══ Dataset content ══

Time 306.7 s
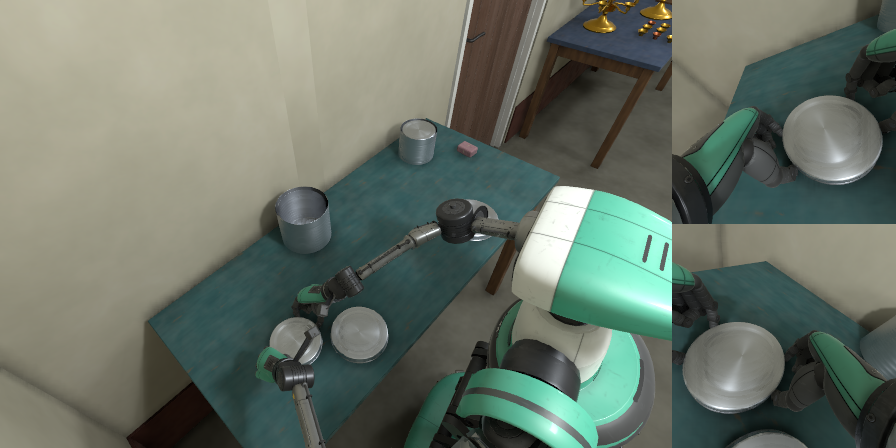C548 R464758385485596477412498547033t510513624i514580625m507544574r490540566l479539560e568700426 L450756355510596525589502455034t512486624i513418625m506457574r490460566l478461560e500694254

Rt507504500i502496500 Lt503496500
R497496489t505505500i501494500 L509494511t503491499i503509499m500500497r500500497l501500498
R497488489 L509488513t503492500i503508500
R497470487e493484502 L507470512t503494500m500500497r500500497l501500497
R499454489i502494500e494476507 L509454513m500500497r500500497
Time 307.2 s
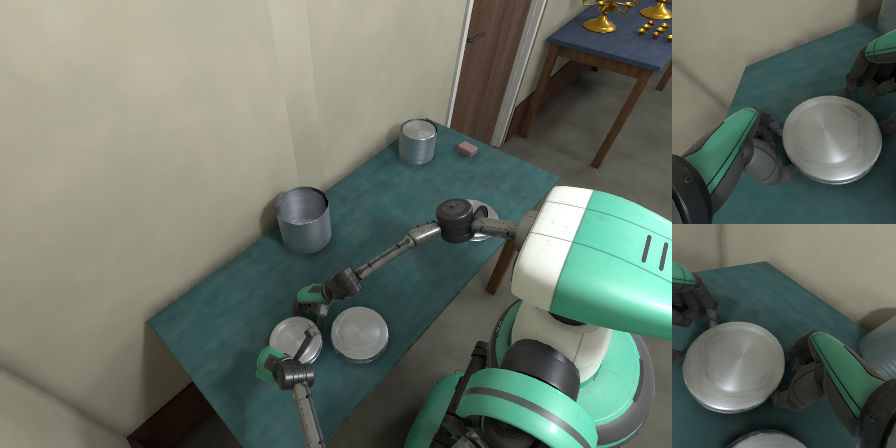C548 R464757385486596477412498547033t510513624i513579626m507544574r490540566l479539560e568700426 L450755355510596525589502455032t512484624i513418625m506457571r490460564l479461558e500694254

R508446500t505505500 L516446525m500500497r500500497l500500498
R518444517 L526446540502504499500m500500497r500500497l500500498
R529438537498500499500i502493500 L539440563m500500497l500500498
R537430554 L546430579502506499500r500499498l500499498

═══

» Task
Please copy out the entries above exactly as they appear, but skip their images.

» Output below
Time 306.7 s
C548 R464758385485596477412498547033t510513624i514580625m507544574r490540566l479539560e568700426 L450756355510596525589502455034t512486624i513418625m506457574r490460566l478461560e500694254

Rt507504500i502496500 Lt503496500
R497496489t505505500i501494500 L509494511t503491499i503509499m500500497r500500497l501500498
R497488489 L509488513t503492500i503508500
R497470487e493484502 L507470512t503494500m500500497r500500497l501500497
R499454489i502494500e494476507 L509454513m500500497r500500497
Time 307.2 s
C548 R464757385486596477412498547033t510513624i513579626m507544574r490540566l479539560e568700426 L450755355510596525589502455032t512484624i513418625m506457571r490460564l479461558e500694254

R508446500t505505500 L516446525m500500497r500500497l500500498
R518444517 L526446540502504499500m500500497r500500497l500500498
R529438537498500499500i502493500 L539440563m500500497l500500498
R537430554 L546430579502506499500r500499498l500499498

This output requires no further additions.